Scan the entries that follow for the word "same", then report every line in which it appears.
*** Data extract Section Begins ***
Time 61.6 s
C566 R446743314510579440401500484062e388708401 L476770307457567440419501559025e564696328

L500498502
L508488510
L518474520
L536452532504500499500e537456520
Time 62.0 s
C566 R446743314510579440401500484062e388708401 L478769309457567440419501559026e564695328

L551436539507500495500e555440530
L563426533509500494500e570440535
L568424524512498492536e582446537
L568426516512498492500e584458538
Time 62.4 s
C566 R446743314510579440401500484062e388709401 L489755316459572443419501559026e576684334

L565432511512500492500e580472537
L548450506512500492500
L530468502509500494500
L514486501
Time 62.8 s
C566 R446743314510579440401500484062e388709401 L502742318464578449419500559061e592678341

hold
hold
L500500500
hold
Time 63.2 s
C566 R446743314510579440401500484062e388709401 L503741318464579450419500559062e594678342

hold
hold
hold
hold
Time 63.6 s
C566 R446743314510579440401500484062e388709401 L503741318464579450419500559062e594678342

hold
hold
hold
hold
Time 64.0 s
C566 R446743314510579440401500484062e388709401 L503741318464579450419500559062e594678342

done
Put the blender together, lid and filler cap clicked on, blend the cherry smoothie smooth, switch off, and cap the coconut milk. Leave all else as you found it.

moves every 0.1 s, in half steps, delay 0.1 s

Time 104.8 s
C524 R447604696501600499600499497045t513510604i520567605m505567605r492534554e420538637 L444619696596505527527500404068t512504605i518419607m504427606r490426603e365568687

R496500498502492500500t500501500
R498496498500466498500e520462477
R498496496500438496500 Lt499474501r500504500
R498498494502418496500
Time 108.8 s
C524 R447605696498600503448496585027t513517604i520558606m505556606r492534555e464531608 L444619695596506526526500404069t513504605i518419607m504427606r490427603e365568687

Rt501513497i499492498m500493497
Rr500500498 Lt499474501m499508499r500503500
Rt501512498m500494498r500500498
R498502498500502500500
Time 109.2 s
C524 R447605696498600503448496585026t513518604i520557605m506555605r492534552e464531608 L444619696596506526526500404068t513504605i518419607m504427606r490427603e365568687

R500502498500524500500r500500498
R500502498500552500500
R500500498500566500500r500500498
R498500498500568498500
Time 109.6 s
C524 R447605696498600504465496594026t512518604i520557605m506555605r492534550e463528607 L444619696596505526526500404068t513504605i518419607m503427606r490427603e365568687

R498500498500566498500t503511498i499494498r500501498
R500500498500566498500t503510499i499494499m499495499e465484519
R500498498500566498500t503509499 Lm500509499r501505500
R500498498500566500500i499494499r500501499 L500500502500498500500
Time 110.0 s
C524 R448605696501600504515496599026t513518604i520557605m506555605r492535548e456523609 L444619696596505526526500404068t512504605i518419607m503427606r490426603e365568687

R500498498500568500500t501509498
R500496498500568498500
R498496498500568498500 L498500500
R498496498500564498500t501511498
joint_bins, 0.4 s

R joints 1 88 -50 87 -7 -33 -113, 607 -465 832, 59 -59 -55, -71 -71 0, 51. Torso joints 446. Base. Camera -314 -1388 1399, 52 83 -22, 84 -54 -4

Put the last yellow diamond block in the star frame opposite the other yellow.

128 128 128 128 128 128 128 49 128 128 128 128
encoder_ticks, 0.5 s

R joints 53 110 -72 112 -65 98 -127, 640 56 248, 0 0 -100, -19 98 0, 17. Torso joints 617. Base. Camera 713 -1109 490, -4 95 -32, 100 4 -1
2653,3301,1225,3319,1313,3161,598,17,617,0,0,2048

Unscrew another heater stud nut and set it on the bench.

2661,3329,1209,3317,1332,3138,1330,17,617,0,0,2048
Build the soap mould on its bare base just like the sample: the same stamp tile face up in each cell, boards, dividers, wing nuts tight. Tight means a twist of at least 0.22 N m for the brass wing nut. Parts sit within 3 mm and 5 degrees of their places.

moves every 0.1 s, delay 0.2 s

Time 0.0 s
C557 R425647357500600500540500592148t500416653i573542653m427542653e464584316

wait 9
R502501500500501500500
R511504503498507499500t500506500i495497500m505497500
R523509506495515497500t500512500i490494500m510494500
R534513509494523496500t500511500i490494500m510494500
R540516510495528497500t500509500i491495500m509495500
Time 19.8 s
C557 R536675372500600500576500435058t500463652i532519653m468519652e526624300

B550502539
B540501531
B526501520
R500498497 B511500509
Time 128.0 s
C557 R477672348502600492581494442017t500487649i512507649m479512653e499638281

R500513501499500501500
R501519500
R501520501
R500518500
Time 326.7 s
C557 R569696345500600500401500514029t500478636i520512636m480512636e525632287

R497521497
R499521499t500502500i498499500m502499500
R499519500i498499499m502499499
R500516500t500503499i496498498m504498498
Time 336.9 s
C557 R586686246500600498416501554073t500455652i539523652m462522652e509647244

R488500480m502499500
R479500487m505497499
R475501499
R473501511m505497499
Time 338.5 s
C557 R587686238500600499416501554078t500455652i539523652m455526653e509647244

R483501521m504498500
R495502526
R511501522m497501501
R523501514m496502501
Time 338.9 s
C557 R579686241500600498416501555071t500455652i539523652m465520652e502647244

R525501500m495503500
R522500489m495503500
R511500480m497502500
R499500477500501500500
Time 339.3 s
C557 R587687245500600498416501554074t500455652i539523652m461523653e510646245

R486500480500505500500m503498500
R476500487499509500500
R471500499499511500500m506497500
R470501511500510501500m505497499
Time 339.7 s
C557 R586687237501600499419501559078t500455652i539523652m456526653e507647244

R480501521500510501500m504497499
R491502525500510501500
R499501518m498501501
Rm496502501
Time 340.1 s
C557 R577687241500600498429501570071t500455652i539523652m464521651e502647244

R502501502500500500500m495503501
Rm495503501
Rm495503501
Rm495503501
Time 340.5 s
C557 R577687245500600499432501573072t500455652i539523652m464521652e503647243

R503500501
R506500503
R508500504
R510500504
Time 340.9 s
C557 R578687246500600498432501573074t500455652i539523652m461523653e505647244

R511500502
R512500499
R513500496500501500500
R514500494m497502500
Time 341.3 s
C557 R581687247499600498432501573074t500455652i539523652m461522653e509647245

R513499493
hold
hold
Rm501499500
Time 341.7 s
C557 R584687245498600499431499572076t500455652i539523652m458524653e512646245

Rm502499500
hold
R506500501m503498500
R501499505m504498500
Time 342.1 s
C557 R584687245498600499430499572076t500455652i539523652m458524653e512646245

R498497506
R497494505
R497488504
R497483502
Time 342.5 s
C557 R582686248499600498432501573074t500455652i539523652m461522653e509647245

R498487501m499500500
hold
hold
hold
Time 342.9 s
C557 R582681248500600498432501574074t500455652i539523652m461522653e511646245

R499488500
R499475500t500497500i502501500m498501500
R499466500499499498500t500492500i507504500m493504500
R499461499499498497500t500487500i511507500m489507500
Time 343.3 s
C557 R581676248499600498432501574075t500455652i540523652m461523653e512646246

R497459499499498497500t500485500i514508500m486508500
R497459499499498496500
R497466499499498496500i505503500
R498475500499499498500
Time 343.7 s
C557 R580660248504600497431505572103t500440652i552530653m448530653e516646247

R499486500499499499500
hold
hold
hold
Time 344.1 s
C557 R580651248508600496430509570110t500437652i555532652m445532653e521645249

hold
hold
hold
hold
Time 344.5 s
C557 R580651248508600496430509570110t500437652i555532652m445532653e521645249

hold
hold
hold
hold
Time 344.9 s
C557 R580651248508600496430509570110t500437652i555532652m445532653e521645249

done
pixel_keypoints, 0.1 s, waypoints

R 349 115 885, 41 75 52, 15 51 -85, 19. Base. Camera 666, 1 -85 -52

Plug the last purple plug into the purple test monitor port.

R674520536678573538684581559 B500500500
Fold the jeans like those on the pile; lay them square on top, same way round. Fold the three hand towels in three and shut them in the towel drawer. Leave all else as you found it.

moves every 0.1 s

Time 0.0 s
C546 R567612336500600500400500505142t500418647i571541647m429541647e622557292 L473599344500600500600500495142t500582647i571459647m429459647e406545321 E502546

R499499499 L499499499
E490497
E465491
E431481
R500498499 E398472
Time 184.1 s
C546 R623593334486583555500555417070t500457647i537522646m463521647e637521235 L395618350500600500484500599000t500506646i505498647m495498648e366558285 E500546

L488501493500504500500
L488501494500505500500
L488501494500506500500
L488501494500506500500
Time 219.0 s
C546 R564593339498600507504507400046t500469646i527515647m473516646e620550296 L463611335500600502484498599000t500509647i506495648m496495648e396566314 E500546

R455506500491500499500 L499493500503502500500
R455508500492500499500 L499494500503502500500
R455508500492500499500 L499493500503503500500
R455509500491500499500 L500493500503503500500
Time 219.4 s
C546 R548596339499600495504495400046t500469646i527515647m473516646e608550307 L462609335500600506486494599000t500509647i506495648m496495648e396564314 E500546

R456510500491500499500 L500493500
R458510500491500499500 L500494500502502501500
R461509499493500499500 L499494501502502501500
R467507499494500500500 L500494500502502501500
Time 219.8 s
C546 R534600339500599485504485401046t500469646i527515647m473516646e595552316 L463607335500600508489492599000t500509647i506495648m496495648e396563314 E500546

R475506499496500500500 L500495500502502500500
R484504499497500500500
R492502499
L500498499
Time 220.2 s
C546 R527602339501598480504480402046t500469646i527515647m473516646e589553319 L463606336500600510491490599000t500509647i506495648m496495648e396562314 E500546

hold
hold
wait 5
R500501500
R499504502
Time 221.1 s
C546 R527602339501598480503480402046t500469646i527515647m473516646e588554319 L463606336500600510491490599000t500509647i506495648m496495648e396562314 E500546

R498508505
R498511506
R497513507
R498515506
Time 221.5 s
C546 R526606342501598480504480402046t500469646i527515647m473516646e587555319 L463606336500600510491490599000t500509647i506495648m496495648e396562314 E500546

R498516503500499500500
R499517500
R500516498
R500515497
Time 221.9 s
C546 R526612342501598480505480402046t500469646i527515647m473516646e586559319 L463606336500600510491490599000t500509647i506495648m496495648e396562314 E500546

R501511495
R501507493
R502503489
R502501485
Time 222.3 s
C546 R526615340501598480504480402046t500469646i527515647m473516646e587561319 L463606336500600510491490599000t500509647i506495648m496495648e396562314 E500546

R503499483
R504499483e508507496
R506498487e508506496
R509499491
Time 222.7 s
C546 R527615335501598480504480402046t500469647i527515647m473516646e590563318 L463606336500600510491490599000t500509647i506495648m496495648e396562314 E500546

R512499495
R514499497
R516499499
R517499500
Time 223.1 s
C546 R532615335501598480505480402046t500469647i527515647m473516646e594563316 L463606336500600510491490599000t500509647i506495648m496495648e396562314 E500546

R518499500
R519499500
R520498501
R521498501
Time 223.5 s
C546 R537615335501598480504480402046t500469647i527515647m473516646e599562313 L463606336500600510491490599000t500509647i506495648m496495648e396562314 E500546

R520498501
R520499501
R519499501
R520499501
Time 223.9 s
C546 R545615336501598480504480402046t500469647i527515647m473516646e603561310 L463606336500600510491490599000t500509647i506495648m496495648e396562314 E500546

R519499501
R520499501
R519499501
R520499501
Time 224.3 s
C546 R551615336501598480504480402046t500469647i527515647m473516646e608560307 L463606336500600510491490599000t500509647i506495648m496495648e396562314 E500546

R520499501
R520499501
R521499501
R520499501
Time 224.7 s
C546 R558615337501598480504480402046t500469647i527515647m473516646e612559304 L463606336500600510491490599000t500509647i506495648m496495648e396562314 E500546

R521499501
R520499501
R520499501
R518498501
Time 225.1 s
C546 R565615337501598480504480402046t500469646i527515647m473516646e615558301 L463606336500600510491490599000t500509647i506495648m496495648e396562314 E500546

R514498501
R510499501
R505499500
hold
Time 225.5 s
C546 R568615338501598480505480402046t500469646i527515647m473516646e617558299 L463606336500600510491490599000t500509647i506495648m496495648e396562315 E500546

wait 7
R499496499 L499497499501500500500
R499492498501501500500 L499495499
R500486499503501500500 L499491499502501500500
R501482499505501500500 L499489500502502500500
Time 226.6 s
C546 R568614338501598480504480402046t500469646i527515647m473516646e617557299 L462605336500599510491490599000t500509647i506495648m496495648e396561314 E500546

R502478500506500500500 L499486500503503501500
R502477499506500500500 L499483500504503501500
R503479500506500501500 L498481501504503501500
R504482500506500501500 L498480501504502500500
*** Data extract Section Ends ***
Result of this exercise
Build the soap mould on its bare base just like the sample: the same stamp tile face up in each cell, boards, dividers, wing nuts tight. Tight means a twist of at least 0.22 N m for the brass wing nut. Parts sit within 3 mm and 5 degrees of their places.
Fold the jeans like those on the pile; lay them square on top, same way round. Fold the three hand towels in three and shut them in the towel drawer. Leave all else as you found it.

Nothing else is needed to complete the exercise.